Ghalwash Mohamed F, Dunker A Keith, Obradović Zoran
Center for Data Analytics and Biomedical Informatics, Computer and Information Sciences Department, College of Science and Technology, Temple University, Philadelphia, PA 19122, USA.
Mol Biosyst. 2012 Jan;8(1):381-91. doi: 10.1039/c1mb05373f. Epub 2011 Nov 21.
A grand challenge in the proteomics and structural genomics era is the prediction of protein structure, including identification of those proteins that are partially or wholly unstructured. A number of predictors for identification of intrinsically disordered proteins (IDPs) have been developed over the last decade, but none can be taken as a fully reliable on its own. Using a single model for prediction is typically inadequate because prediction based on only the most accurate model ignores model uncertainty. In this paper, we present an empirical method to specify and measure uncertainty associated with disorder predictions. In particular, we analyze the uncertainty in the reference model itself and the uncertainty in data. This is achieved by training a set of models and developing several meta predictors on top of them. The best meta predictor achieved comparable or better results than any other single model, suggesting that incorporating different aspects of protein disorder prediction is important for the disorder prediction task. In addition, the best meta-predictor had more balanced sensitivity and specificity than any individual model. We also assessed the effects of changes in disorder prediction as a function of changes in the protein sequence. For collections of homologous sequences, we found that mutations caused many of the predicted disordered residues to be flipped to be predicted as ordered residues, while the reverse was observed much less frequently. These results suggest that disorder tendencies are more sensitive to allowed mutations than structure tendencies and the conservation of disorder is indeed less stable than conservation of structure.

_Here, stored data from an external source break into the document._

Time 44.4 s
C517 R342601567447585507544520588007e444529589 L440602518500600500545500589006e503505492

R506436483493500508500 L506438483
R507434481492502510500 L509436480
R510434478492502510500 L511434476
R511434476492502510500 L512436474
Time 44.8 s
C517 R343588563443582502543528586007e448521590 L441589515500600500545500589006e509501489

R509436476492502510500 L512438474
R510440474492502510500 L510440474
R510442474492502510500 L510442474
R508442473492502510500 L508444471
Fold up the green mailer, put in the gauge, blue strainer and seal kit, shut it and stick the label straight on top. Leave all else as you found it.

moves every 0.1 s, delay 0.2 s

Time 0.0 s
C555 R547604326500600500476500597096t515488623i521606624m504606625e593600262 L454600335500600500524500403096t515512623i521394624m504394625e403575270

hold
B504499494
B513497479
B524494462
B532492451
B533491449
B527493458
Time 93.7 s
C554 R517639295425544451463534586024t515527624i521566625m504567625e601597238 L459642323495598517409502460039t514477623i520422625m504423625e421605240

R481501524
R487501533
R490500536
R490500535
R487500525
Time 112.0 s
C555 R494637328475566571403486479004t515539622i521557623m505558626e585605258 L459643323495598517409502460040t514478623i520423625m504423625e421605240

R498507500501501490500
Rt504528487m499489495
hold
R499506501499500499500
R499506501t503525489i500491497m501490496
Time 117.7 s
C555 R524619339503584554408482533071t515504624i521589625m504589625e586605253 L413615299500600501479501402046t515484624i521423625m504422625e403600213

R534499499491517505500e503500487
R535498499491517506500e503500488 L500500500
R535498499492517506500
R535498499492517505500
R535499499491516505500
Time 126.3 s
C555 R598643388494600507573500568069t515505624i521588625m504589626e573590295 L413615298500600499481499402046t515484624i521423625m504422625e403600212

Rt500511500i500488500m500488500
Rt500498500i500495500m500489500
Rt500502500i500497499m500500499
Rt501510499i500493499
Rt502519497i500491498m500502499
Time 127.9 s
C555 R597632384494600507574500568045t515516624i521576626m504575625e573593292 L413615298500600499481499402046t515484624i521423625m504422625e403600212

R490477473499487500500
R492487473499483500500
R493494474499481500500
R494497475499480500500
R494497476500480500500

five meta-predictors and four single models developed for this study will be publicly freely accessible for non-commercial use.
蛋白质组学和结构基因组学时代的一个重大挑战是蛋白质结构预测,包括识别部分或完全无结构的蛋白质。在过去十年中,已经开发了许多用于识别内在无序蛋白质(IDP)的预测器,但没有一个可以单独被视为完全可靠。使用单一模型进行预测通常是不够的,因为仅基于最准确模型的预测忽略了模型的不确定性。在本文中,我们提出了一种实证方法来指定和测量与无序预测相关的不确定性。特别是,我们分析了参考模型本身的不确定性和数据中的不确定性。这是通过训练一组模型并在它们之上开发几个元预测器来实现的。最佳元预测器取得了与任何其他单一模型相当或更好的结果,这表明纳入蛋白质无序预测的不同方面对于无序预测任务很重要。此外,最佳元预测器的敏感性和特异性比任何单个模型都更平衡。我们还评估了无序预测变化作为蛋白质序列变化函数的影响。对于同源序列集合,我们发现突变导致许多预测的无序残基被翻转预测为有序残基,而相反的情况则很少观察到。这些结果表明,无序倾向比结构倾向对允许的突变更敏感,并且无序的保守性确实比结构的保守性更不稳定。
为该研究开发的五个元预测器和四个单一模型将可供非商业用途免费公开访问。